O silêncio era opressor, a cor da sala de espera estilizada por pretensos especialistas esbatia-se na indefinição. As cadeiras eram dispostas em fila de frente para um televisor cujo som estava desligado, as imagens eram as do costume, as caras do costume, a publicidade do costume. As paredes ostentavam conselhos médicos relativamente a doenças comuns que ninguém se lembrava que ainda existiam, tinha até um onde um jornalista conhecido posava para a foto com um microfone envolto num preservativo a alertar consciências para a luta contra a sida. Havia um corredor num dos lados da sala que iam dar a uma ala onde não lhe era permitida a entrada, de onde de vez em quando vinham médicos e enfermeiros que lhe despertavam a atenção, ficava estática a olhar para os seus rostos tentando decifrar a mínima impressão, a mínima reacção tentava ler nos lábios o que conversavam uns com os outros em voz sumida e baixa, mas eles passavam indiferentes como se ela não existisse, perpassavam o sentimento dela, a angústia, a dor e a espera.

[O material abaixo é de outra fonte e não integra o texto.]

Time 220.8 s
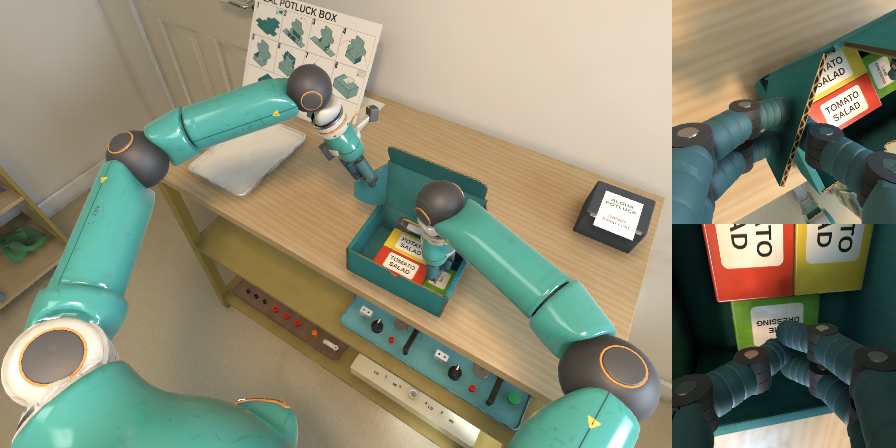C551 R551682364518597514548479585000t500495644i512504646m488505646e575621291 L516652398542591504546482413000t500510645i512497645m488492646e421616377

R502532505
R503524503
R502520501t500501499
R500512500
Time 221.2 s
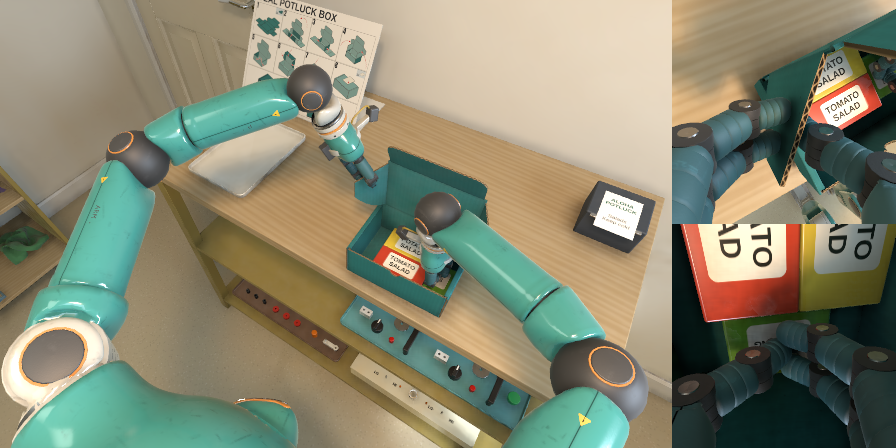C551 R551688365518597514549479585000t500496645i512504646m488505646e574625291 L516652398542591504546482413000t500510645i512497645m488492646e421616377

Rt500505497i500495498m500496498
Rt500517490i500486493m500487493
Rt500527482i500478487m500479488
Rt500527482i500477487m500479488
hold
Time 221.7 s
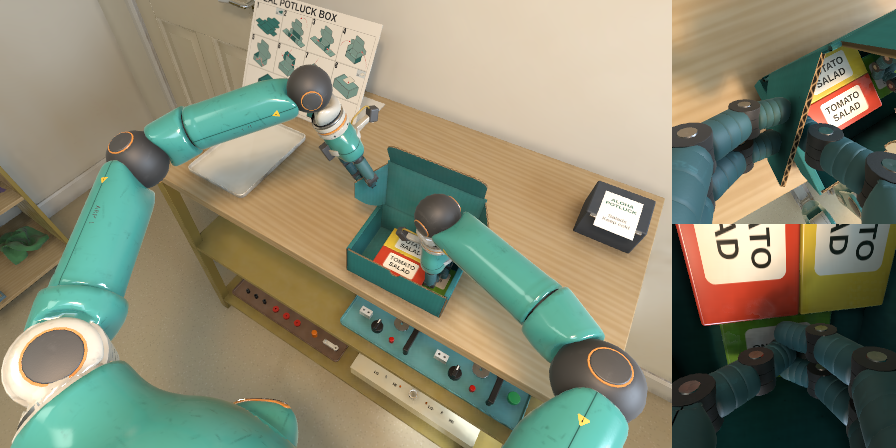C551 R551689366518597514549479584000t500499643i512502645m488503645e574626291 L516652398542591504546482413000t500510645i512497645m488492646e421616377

Sentada, repousou a cabeça entre os braços cruzados em cima dos joelhos afundando a espera na memória do pai no leito de morte, os olhos sumidos e encovados, a mão na sua tremente na pressão de quem não se quer separar até essa pressão se atenuar, se extinguir, parando o olhar definitivamente num ponto fixo que ela não conseguia atingir, o mesmo ponto onde o seu homem o fixou noutra hora de dor que lhe extinguiu a vontade de amar só reavivada pela semente implantada no ventre onde centrou a sua vida esgotando a capacidade de afecto e ternura, numa dependência que não julgava existir até ao momento que se sentou naquela sala de espera em que a sensação de perca atingiu os limites da dor, excruciante na culpa que sentia por todos os homens que amara lhe morrerem nos braços, será que a culpa era dela ou deles? Era vítima ou carrasca?
Os cabelos pendiam-lhe abaixo dos joelhos na posição em que se encontrava, olhou entre eles e vislumbrou uns croques brancos, ergueu de imediato a cabeça com a interrogação no olhar e a dúvida na alma num momento que dura uma vida e ela já ia na sua terceira vida.